Quote Originally Posted by boogle View Post
I don't agree with his conclusions whatsoever, he's clearly talking in a server context (and even on a desktop I still don't agree). He's saying if you add more raw power to a system, it shouldn't scale linearly. That's not very cost-effective is it?
More power as in more cores? More parallel power in situations that need serial power? Or what are you saying that isn't right?
Quote Originally Posted by boogle View Post
Additionally, he's saying that the CPUs should be matched to the infrastructure. By that logic, we should be back with 386s, since there's no chance a HD will be able to saturate a faster CPU. Even a 386 might be too fast.
That's why they invented RAM and even RAMdisks. Now solidstate is also getting closer.

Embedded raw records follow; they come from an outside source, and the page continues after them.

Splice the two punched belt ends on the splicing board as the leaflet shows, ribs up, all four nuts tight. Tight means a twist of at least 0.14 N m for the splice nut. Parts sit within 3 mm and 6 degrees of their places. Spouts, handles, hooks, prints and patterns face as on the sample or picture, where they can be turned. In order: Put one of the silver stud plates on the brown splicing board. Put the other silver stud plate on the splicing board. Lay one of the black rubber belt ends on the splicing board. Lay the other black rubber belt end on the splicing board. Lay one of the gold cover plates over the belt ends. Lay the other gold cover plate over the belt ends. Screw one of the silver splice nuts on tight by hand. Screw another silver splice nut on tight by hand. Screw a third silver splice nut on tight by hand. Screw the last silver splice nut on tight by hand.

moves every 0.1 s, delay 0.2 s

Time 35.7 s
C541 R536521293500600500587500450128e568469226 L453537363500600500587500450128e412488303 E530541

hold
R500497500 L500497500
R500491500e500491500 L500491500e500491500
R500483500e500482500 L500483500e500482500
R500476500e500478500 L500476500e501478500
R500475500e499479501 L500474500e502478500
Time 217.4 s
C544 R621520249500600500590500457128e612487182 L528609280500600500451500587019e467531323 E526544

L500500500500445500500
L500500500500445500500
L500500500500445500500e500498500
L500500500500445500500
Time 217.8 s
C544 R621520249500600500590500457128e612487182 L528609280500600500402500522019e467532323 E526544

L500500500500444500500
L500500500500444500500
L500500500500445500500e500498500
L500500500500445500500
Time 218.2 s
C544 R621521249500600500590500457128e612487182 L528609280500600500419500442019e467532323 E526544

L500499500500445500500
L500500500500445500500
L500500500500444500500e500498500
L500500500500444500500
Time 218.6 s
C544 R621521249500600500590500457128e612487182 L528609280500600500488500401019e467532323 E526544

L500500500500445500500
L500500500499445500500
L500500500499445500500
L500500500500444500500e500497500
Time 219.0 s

Quote Originally Posted by boogle View Post
I know he's getting at Intel being faster in single-threaded apps is a good thing, and that scaling beyond that, it's still faster than AMD. That's fine, and most definitely true. But trying to pretend that scaling isn't important with multi-CPU server/super-computer situations is a joke. Incidentally in servers Phenom beats Intel handedly, seems that scaling suddenly matters.
Doesn't he mean the absolute numbers are more important than the scaling numbers on their own? Just like you say in the above of this quotation.

Anyway, are you sure you're not pulling his words out of context in a charade of sarcasm? Because in my experience that happens A LOT in here.